Outside Brazil, Belgian operator Proximus bought back the EQT stake in its Flemish carve-out Fiberklaar in July 2024. This is part of a planned restructuring of the Flanders fixed infrastructure sector, whereby Proximus, through wholly owned Fiberklaar, and Wyre, a FTTP netco offshoot of Telenet, would divide low-density areas into two and sell to one another. It is possible that a similar arrangement between Orange Belgium and Proximus will appear in Wallonia. This plan still awaits regulatory approval. In addition, Uniti, a netco carved out from US regional broadband operator Windstream in 2015, remerged with Windstream in May 2024, with Uniti owning 62% of the shares. 

The number of carve-outs of FTTP netcos has dwindled

In retrospect, it could be argued that fibre delayering was only ever a tactical response to funding needs rather than a fundamental shift to a more efficient and productive market structure. Carve-outs appear to have fallen out of favour from their heyday about five years ago; the last full one was the massive deal in Italy that created Fibercop. Analysys Mason’s FTTP valuation tracker has recorded no other since then, apart from the internal-only transaction in October 2025 that created the neutral netco Infranexia out of Telkom Indonesia. 

Some major players have backed off delayering at the same time as Telefónica has decided to focus on integrated asset-ownership. In the UK, VMO2 pulled back from carving out a netco to fund the self-overbuilding of its HFC network with fibre. Perhaps it saw little wholesale potential in an already crowded market. In fact, the tenancy/revenue upside from most open-access carve-outs is small.4 Open access does not significantly increase the size or structure of the retail market. BT, as early as 2021, reportedly pulled plans to sell a stake in Openreach because it believed it could fund FTTP roll-out on its own.

More fixed network sharing may emerge

Repurchases are not cheap, but no retail play of any size aspires strategically to be a wholebuyer. Predictions that mobile and fixed operators would actively pursue an asset-light, opex-centric approach have not materialised and look in retrospect like wishful thinking by interested parties. Repurchasing means better cost control, not just because of the main leases in the master services agreement, but also because it can de-duplicate spending on, for example, OSS and BSS – duplications that arguably damage customer experience. Moreover, reintegrated operators will have better (that is, end-to-end) visibility of, and control over, network build strategy.

Many retail broadband players will prefer a form of co-investment or shared ownership to wholebuying from an open-access provider. There is no incentive for players in a bi- or multi-lateral network ownership arrangement with roughly equal market shares for each to maximise revenue from the others. They may seek to maximise the difference between the internal rates they apply to each other and the rates they apply to third parties if they choose to, or are obliged to, maintain an open-access wholesale play alongside their bi- or multi-lateral agreements. This could provoke regulatory scrutiny, but it would further encourage a shift from open access to co-ownership. 


Analysys Mason brings extensive experience in FTTP, gained through research and customer projects. Our expertise can help stakeholders understand current trends in asset ownership and wholesale services. For further information, get in touch with Rupert Wood or Simon Sherrington.
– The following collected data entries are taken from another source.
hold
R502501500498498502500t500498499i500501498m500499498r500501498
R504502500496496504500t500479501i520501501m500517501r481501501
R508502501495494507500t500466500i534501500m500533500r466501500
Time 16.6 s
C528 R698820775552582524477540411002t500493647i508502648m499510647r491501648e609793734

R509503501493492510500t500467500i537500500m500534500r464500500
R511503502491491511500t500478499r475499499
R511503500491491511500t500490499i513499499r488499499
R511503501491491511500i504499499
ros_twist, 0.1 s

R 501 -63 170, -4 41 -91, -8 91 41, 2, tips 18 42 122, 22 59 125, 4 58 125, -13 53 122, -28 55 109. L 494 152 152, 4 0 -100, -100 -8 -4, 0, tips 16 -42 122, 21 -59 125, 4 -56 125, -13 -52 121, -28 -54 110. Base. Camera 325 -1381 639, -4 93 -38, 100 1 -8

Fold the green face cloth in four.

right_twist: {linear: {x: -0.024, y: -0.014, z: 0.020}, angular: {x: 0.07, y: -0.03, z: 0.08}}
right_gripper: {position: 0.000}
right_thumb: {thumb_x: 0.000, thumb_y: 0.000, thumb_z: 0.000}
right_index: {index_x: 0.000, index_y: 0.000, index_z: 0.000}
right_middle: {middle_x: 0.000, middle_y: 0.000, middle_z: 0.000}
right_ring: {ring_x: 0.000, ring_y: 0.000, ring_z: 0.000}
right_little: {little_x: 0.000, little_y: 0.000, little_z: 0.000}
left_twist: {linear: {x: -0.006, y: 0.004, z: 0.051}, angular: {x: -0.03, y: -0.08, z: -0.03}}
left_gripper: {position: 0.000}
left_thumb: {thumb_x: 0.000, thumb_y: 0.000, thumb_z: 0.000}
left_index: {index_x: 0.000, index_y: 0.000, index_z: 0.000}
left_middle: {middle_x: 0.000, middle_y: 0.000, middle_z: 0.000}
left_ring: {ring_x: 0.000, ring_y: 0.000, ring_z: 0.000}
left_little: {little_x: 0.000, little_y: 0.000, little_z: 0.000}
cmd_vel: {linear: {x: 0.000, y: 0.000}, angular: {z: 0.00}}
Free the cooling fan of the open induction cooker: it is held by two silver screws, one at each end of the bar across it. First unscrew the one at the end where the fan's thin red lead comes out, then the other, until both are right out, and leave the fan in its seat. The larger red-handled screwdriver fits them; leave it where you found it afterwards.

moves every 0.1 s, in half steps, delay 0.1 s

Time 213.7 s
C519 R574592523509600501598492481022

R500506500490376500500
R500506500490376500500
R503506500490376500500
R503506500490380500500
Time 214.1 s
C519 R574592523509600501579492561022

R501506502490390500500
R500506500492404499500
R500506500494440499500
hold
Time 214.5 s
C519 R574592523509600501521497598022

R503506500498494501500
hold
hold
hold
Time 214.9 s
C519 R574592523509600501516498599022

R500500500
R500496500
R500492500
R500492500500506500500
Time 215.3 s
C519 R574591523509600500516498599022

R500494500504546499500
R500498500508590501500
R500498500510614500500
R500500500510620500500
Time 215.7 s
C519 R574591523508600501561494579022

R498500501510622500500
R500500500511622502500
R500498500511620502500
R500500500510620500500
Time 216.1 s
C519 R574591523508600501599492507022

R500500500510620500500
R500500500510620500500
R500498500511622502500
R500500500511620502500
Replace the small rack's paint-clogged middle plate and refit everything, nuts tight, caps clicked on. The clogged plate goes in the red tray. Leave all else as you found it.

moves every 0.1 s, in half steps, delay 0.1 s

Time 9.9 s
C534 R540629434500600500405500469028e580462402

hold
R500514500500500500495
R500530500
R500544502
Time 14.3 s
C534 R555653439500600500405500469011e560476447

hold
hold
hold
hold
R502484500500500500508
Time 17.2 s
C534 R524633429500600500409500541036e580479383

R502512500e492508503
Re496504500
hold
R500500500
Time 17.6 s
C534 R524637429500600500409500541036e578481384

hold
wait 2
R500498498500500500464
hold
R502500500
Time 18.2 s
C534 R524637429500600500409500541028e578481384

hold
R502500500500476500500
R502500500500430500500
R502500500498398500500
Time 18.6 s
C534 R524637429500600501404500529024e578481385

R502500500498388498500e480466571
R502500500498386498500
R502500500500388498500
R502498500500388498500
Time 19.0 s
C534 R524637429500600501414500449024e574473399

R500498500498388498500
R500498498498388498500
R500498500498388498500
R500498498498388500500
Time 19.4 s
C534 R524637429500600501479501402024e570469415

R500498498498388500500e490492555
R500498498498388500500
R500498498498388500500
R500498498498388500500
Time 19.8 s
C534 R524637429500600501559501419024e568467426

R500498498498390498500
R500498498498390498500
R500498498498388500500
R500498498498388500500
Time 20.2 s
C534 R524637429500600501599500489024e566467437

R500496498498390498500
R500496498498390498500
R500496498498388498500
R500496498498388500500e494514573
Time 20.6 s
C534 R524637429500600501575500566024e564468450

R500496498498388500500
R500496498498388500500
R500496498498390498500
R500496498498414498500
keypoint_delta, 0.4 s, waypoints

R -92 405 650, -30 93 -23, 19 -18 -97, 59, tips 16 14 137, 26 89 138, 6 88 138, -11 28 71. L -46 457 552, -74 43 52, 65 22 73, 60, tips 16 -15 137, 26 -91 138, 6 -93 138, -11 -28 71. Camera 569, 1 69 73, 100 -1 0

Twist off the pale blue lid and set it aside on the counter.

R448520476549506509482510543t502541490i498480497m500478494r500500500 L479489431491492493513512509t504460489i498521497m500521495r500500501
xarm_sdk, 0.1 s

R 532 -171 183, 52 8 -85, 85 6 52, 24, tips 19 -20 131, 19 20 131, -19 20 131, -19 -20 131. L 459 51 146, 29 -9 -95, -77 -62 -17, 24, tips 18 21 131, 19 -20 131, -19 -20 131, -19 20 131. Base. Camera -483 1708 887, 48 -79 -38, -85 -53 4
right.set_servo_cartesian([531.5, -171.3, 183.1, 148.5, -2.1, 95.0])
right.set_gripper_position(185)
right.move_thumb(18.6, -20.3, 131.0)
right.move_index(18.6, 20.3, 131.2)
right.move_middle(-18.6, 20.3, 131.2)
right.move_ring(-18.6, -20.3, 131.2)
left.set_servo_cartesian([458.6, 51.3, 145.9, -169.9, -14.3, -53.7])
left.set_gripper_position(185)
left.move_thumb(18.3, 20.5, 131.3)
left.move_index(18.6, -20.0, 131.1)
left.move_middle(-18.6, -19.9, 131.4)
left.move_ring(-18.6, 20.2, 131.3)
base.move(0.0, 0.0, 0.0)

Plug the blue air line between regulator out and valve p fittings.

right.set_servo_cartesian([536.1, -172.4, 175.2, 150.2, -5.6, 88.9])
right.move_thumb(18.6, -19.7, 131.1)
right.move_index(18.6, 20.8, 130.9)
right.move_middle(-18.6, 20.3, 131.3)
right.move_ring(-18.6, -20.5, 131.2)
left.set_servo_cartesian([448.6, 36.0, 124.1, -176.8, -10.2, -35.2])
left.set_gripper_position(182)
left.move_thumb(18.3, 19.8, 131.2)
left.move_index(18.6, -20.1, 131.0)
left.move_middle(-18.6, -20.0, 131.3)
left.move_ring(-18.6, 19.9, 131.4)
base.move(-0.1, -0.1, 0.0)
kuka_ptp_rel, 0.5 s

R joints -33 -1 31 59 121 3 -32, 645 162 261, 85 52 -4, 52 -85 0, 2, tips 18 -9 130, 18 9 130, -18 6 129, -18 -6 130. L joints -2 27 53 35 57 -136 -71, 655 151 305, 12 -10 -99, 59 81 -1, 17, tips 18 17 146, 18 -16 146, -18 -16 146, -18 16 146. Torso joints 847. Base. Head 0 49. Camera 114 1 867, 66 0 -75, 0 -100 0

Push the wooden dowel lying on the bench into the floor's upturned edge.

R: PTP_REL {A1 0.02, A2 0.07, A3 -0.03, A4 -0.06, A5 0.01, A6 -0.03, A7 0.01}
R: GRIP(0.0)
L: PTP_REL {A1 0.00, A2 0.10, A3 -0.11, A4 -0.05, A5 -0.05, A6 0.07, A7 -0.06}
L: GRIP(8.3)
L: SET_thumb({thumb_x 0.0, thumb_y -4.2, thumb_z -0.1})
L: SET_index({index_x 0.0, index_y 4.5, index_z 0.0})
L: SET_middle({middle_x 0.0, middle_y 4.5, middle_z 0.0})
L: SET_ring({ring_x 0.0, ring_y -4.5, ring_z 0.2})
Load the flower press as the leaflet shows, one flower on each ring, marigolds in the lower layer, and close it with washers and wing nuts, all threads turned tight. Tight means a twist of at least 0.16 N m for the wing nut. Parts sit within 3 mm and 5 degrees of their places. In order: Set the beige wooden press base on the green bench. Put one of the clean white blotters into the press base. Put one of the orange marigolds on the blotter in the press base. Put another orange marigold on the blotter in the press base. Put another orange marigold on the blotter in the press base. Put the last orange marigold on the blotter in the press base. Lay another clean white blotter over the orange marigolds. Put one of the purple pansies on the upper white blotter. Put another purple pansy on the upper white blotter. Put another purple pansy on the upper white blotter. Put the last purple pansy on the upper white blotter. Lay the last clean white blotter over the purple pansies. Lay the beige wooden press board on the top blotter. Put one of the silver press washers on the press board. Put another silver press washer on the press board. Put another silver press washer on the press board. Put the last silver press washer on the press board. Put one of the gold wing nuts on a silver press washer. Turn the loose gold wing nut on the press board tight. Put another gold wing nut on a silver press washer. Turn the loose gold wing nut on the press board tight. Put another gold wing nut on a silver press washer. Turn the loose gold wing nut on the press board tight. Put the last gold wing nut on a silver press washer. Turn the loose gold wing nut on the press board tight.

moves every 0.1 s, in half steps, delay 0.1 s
1 IHS Towers (11 February 2026), IHS Towers Agrees to Sell its 51.0% Stake in I-Systems to TIM S.A..

2 MTN Group (17 February 2026), MTN Group announces proposed acquisition of IHS Towers.

3 For more information, see Analysys Mason’s FTTP valuation tracker.

4 For more information, see Analysys Mason’s Demystifying the delayering of telecoms operator businesses: outcomes and prospects.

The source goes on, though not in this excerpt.